The elephant in the room on this subject, not addressed by these authors, is public perception.  It is far easier to justify a program which supervises methadone doses for a population who, by definition, have lost some control over their drug use.  As these authors state at the start of their article: Supervision ensures that patients take their medication as prescribed and prevents illicit drug diversion [sic]. Daily supervised treatment (often with one take-home dose for Sunday) is the proven standard for treatment induction, as long as there is no contraindication (homelessness, actively using family members, current psychosis, acute concurrent alcoholism, etc where even Sunday supervision is advised where possible). 
 
As in other fields of medicine all decisions should be reviewed in light of the patients response to treatment, in this case, judged by attendance, self-report, physical examination of veins, pupils, etc and urine or blood testing.  Most patients can be successfully treated by second or third daily attendance within the first year in our experience (meaning 3 to 5 take-home doses weekly).  Increased supervision occasionally has to be reintroduced if the clinician and or the patient finds their control is again being lost.  Others can move to less frequent attendance before leaving treatment after sufficient time on reducing dose schedules when this is tolerated. 
 
Another canard is prison entry.  For an inmate on supervised treatment a dose, any dose level can confidently be administered on receipt of written confirmation of last-dose and ID information from the community pharmacy or clinic.  For non-supervised patients however, prison medical staff are obliged to follow induction protocols in the case of a patient who might not be taking all of their daily doses.  In such a case even a single dose could be fatal (~70mg is considered a lethal dose in non-dependent adults where the average dose on most well run programs is higher than this). 
 
 
Comments by Andrew Byrne ..
 
Declaration of potential conflict of interest: Dr Byrnes clinic charges a fee for supervising the administration of methadone and buprenorphine. 
 
References:
 
Holland R, Matheson C, Anthony G, Roberts K, Priyardarshi S, Macrae A, Whitelaw E, Appavoo S, Bond C. A pilot randomised controlled trial of brief versus twice weekly versus standard supervised consumption in patients on opiate maintenance treatment.
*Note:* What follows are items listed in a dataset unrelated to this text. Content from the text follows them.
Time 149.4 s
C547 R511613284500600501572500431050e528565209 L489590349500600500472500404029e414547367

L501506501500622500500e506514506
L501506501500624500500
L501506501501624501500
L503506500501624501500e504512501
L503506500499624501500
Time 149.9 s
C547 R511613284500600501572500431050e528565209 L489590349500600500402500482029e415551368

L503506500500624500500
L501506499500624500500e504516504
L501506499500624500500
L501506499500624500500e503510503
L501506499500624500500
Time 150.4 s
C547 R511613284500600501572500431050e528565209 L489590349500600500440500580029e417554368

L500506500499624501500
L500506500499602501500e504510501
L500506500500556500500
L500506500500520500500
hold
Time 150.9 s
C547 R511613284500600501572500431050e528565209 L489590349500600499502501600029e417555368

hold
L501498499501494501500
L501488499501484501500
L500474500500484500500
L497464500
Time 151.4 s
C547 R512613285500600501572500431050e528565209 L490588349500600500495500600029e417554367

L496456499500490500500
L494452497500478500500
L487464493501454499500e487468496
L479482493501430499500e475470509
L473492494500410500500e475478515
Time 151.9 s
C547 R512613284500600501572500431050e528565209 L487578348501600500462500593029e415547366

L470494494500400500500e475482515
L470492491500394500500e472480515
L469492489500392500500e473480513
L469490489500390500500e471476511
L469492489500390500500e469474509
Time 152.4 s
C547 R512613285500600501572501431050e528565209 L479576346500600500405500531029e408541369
D&A Rev 2012 6:483-91
 
Strang J, Sheridan J, Hunt C, Kerr B, Gerada C, Pringle M. The prescribing of methadone and other opioids to addicts: national survey of GPs in England and Wales. Brit J General Practice 2005 55;515: 444-451
 
Rhoades HM, Creson D, Elk R, Schmitz J, Grabowski J.  Retention, HIV Risk, and Illicit Drug Use during Treatment: Methadone Dose and Visit Frequency. 1998 Am J Public Health 88:34-39
 
Novick DM, Joseph H, Salsitz EA, Kalin MF, Keefe JB, Miller EL, Richman BL. Outcomes of Treatment of Socially Rehabilitated Methadone Maintenance Patients in Physician's Offices (Medical Maintenance). J Gen Intern Med. 1994 9:127-30
 
Fudala PJ, Bridge TP, Herbert S, Williford WO, Chiang CN, Jones K, Collins J, Raisch D, Casadonte P, Goldsmith RJ, Ling W, Malkerneker U, McNicholas L, Renner J, Stine S, Tusel D. Office-Based Treatment of Opiate Addiction with a Sublingual-Tablet Formulation of Buprenorphine and Naloxone. NEJM (2003) 349:949-958
 
Drug Misuse and Dependence - Guidelines on Clinical Management. (1999) HMSO Department of Health. Working Group Chair: Strang J.